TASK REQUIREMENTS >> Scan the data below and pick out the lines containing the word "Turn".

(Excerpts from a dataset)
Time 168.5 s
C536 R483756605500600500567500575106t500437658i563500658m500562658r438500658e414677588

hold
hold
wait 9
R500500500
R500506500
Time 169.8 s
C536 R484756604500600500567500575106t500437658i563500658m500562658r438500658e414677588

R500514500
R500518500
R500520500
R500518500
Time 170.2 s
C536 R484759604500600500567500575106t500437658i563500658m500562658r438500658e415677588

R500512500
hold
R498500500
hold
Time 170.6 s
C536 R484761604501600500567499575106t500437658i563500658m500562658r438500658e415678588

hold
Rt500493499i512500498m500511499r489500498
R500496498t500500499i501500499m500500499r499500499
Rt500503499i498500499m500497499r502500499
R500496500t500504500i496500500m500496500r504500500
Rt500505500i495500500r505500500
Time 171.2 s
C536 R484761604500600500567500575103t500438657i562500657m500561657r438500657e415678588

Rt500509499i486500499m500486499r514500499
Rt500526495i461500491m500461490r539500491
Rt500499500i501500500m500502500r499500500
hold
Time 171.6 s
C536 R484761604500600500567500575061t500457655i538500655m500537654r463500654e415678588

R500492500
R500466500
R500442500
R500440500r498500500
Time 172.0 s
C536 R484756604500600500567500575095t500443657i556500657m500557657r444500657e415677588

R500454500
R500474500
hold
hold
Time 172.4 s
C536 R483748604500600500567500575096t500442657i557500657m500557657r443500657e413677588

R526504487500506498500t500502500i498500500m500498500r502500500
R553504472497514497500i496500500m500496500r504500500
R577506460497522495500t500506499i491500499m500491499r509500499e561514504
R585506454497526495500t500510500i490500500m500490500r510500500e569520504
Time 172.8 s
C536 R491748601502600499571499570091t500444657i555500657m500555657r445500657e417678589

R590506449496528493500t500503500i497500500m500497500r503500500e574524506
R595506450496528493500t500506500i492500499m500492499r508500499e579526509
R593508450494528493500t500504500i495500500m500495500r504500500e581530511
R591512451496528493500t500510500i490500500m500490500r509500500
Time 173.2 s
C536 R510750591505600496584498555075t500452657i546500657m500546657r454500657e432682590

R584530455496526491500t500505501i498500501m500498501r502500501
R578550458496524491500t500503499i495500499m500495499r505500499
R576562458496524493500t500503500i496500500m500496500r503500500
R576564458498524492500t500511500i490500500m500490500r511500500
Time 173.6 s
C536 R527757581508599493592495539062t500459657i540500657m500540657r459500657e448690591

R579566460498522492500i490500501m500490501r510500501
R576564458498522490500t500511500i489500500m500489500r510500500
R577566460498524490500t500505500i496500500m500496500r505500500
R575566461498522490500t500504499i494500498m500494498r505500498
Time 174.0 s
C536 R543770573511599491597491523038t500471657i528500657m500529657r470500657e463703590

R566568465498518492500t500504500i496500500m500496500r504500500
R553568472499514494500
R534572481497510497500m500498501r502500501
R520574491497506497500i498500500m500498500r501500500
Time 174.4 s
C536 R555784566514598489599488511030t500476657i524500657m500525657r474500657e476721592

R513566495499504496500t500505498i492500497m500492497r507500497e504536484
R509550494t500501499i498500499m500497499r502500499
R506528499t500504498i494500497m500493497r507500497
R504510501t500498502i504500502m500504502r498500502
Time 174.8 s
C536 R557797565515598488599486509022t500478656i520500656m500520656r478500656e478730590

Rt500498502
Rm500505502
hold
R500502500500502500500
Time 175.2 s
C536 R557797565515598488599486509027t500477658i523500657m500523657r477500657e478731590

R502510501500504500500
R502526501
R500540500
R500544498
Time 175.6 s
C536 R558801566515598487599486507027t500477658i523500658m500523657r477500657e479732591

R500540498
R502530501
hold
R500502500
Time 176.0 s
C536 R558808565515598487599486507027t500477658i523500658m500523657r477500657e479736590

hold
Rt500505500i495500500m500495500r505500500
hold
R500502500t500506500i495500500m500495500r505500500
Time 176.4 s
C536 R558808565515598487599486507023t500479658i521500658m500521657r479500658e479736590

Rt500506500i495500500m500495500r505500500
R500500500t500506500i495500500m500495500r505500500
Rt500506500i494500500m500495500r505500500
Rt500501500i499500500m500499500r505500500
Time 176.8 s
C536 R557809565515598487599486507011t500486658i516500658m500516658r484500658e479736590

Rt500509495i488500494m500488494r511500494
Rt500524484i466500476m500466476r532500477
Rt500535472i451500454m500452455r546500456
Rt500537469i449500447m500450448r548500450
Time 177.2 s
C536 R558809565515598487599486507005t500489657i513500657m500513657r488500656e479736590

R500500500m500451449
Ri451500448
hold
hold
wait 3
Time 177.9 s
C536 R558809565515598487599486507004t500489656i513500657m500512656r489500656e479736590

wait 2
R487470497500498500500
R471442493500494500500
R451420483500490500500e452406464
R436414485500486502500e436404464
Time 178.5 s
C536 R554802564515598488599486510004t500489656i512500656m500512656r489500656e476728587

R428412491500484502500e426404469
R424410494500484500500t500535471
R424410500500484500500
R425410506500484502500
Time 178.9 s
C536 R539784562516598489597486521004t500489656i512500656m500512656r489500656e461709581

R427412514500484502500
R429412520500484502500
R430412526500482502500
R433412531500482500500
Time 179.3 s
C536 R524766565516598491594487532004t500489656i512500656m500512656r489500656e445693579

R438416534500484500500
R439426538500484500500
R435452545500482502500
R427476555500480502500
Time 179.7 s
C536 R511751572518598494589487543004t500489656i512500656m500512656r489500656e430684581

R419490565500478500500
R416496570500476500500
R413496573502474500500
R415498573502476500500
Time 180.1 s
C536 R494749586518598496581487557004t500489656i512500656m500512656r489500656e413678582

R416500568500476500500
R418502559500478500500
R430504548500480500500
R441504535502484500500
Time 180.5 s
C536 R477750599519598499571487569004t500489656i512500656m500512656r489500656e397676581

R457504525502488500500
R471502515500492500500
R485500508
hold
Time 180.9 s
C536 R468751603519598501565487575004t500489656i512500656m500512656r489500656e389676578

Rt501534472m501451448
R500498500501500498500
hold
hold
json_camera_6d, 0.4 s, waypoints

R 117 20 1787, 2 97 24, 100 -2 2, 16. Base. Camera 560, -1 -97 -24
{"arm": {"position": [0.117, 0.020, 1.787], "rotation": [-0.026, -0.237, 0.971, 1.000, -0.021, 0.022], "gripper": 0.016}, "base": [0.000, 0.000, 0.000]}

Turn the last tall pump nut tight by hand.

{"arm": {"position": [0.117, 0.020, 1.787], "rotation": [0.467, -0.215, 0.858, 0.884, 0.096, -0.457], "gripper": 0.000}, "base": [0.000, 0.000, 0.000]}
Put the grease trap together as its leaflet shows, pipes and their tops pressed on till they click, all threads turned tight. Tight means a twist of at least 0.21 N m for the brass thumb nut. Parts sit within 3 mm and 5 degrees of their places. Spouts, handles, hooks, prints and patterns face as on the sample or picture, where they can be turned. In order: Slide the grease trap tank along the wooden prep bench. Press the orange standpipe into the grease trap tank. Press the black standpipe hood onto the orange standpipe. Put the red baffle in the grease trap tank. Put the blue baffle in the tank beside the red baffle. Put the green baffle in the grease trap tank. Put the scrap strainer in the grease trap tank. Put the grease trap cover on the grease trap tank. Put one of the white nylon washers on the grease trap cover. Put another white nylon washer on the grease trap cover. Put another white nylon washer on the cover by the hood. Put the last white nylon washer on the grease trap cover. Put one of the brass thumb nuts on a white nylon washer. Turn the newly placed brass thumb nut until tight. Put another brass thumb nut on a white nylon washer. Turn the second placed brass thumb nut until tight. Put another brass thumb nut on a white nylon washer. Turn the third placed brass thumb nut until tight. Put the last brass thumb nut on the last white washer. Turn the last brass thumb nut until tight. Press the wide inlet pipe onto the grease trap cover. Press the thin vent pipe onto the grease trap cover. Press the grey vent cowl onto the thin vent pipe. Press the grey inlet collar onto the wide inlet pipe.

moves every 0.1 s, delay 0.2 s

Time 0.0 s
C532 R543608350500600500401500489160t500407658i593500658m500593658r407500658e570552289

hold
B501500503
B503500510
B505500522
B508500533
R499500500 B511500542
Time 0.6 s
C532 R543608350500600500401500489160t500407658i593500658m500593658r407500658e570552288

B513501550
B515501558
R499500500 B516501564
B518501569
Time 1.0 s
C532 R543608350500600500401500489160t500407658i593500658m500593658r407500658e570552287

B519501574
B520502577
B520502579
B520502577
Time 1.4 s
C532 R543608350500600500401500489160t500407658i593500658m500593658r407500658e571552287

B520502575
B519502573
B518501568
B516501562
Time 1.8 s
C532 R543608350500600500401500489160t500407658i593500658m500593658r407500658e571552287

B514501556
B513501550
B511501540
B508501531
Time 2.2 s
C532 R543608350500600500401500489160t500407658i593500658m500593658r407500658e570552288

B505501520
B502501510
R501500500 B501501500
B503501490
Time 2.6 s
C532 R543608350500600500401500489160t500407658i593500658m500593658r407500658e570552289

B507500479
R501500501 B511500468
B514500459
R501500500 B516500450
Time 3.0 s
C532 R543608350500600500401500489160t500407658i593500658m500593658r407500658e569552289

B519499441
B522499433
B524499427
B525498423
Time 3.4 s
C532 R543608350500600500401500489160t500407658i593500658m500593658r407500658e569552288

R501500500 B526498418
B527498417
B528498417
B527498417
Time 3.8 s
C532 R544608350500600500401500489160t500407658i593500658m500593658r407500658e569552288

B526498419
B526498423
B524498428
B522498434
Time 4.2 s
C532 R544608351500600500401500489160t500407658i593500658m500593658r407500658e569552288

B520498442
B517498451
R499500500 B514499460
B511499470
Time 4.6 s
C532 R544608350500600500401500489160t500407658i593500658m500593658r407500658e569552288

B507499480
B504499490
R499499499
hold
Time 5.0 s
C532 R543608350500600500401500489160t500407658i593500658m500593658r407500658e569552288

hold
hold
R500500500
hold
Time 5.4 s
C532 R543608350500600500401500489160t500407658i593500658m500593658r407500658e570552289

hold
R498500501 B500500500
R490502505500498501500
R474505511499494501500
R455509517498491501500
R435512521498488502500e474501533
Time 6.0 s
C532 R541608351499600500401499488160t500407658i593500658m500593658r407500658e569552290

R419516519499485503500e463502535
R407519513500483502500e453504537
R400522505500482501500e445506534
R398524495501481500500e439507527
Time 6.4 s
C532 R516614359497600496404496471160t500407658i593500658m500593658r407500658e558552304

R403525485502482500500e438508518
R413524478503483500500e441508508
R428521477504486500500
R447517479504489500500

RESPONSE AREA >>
Turn the last tall pump nut tight by hand.
Put the grease trap together as its leaflet shows, pipes and their tops pressed on till they click, all threads turned tight. Tight means a twist of at least 0.21 N m for the brass thumb nut. Parts sit within 3 mm and 5 degrees of their places. Spouts, handles, hooks, prints and patterns face as on the sample or picture, where they can be turned. In order: Slide the grease trap tank along the wooden prep bench. Press the orange standpipe into the grease trap tank. Press the black standpipe hood onto the orange standpipe. Put the red baffle in the grease trap tank. Put the blue baffle in the tank beside the red baffle. Put the green baffle in the grease trap tank. Put the scrap strainer in the grease trap tank. Put the grease trap cover on the grease trap tank. Put one of the white nylon washers on the grease trap cover. Put another white nylon washer on the grease trap cover. Put another white nylon washer on the cover by the hood. Put the last white nylon washer on the grease trap cover. Put one of the brass thumb nuts on a white nylon washer. Turn the newly placed brass thumb nut until tight. Put another brass thumb nut on a white nylon washer. Turn the second placed brass thumb nut until tight. Put another brass thumb nut on a white nylon washer. Turn the third placed brass thumb nut until tight. Put the last brass thumb nut on the last white washer. Turn the last brass thumb nut until tight. Press the wide inlet pipe onto the grease trap cover. Press the thin vent pipe onto the grease trap cover. Press the grey vent cowl onto the thin vent pipe. Press the grey inlet collar onto the wide inlet pipe.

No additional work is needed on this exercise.